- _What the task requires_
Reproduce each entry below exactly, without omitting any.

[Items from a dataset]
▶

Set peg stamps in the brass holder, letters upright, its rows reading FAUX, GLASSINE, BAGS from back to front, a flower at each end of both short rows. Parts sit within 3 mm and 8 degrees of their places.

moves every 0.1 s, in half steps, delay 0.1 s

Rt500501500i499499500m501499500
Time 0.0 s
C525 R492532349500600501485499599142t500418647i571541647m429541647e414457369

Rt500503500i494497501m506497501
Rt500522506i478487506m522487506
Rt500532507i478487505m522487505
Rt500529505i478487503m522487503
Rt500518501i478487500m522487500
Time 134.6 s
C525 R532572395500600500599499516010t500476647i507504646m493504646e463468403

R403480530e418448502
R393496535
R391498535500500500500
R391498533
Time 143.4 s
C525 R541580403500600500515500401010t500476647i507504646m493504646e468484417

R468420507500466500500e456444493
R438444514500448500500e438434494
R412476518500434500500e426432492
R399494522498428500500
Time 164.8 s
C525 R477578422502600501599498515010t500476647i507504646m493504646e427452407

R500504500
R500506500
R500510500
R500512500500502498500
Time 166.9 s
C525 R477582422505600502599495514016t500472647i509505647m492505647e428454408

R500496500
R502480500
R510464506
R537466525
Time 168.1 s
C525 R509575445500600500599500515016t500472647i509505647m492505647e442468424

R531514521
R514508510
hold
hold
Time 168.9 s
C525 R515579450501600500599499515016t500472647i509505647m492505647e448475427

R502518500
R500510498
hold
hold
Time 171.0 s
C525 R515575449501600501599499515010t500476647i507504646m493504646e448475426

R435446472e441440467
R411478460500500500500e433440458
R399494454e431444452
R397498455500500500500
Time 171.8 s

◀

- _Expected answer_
Set peg stamps in the brass holder, letters upright, its rows reading FAUX, GLASSINE, BAGS from back to front, a flower at each end of both short rows. Parts sit within 3 mm and 8 degrees of their places.

moves every 0.1 s, in half steps, delay 0.1 s

Rt500501500i499499500m501499500
Time 0.0 s
C525 R492532349500600501485499599142t500418647i571541647m429541647e414457369

Rt500503500i494497501m506497501
Rt500522506i478487506m522487506
Rt500532507i478487505m522487505
Rt500529505i478487503m522487503
Rt500518501i478487500m522487500
Time 134.6 s
C525 R532572395500600500599499516010t500476647i507504646m493504646e463468403

R403480530e418448502
R393496535
R391498535500500500500
R391498533
Time 143.4 s
C525 R541580403500600500515500401010t500476647i507504646m493504646e468484417

R468420507500466500500e456444493
R438444514500448500500e438434494
R412476518500434500500e426432492
R399494522498428500500
Time 164.8 s
C525 R477578422502600501599498515010t500476647i507504646m493504646e427452407

R500504500
R500506500
R500510500
R500512500500502498500
Time 166.9 s
C525 R477582422505600502599495514016t500472647i509505647m492505647e428454408

R500496500
R502480500
R510464506
R537466525
Time 168.1 s
C525 R509575445500600500599500515016t500472647i509505647m492505647e442468424

R531514521
R514508510
hold
hold
Time 168.9 s
C525 R515579450501600500599499515016t500472647i509505647m492505647e448475427

R502518500
R500510498
hold
hold
Time 171.0 s
C525 R515575449501600501599499515010t500476647i507504646m493504646e448475426

R435446472e441440467
R411478460500500500500e433440458
R399494454e431444452
R397498455500500500500
Time 171.8 s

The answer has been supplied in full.